Two new reports from the analysts at Stifel focus on two companies that not only have data that could prove to be huge, but that have both been absolutely hammered over the past year, offering aggressive accounts the best entry points in some time. These stocks are very speculative, and though rated Buy, they are only appropriate for very aggressive portfolios.
Cempra
This top biotech has been absolutely eviscerated since printing highs last summer. Cempra Inc. (NASDAQ: CEMP) is a clinical-stage pharmaceutical company focused on developing antibiotics to meet critical medical needs in the treatment of bacterial infectious diseases. Cempra’s two lead product candidates are currently in advanced clinical development. Solithromycin (CEM-101) has successfully completed two Phase 3 clinical trials for community-acquired bacterial pneumonia, and new drug applications for the intravenous and oral capsule formulations have been submitted to the FDA.
Solithromycin is licensed to company’s strategic commercial partner Toyama Chemical, a subsidiary of Fujifilm Holdings, for certain exclusive rights in Japan. Solithromycin is also in a Phase 3 clinical trial for uncomplicated urogenital urethritis caused by Neisseria gonorrhoeae or chlamydia.
The company recently released very positive results for a Phase 2, multi-center, randomized, double-blind study that was conducted by Toyama to evaluate the efficacy, safety and pharmacokinetics of solithromycin in Japanese patients.

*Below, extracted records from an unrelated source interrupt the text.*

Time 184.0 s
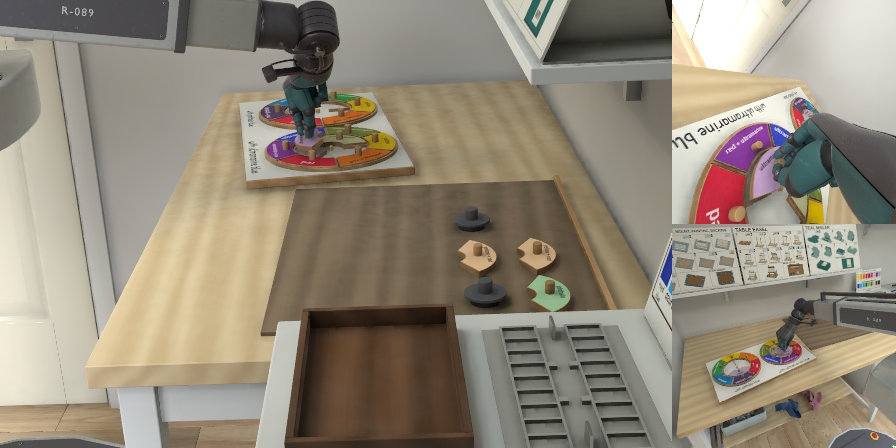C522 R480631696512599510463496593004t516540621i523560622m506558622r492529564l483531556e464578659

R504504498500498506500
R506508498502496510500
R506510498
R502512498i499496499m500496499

The Stifel analysts view the release of oral solithromycin data demonstrating numerically superior efficacy to levofloxacin in the Phase 2 study conducted by Toyama as a very positive result.
The Stifel price target for the stock is an incredible $51. The Thomson/First Call consensus price target is $38.91, and the stock closed most recently at $17.89 per share.
Relypsa
This biopharmaceutical company also has been hammered but has big upside potential, according to the Stifel analyst. Relypsa Inc. (NASDAQ: RLYP) is focused on the discovery, development and commercialization of polymeric medicines for patients with conditions that are often overlooked and undertreated and can be addressed in the gastrointestinal tract.
The company’s first medicine, Veltassa (patiromer) for oral suspension, was developed based on Relypsa’s rich legacy in polymer science. Veltassa is approved in the United States for the treatment of hyperkalemia. Veltassa has intellectual property protection until 2030 in the United States and 2029 in the European Union.
In a huge win for the company, and a big surprise for many, AstraZeneca’s competing drug to Veltassa, ZS-9, which many thought would gain approval but have a severe black box warning, was not approved by the U.S. Food and Drug Administration (FDA). This incredible and unexpected setback is fantastic news for Relypsa. With AstraZeneca out of the game for now, Relypsa has the commercial market, with estimated peak sales forecasts of about $1 billion, all to itself.
Relypsa also announced this week that the company has submitted a supplemental New Drug Application (sNDA) to the FDA requesting label changes for Veltassa for oral suspension based on results of 12 Phase 1 drug-drug interaction studies in healthy volunteers.
Stifel has a huge $36 price target for the stock, while the consensus price objective is $31.33. The stock closed Thursday at $16.60 but opened Friday at $20.63, up more than 20%.
Two big opportunities for aggressive investors. There are also substantial risks should the outcomes not play out favorably. With that in mind, some smaller speculative positions could be the right play for aggressive risk tolerant accounts.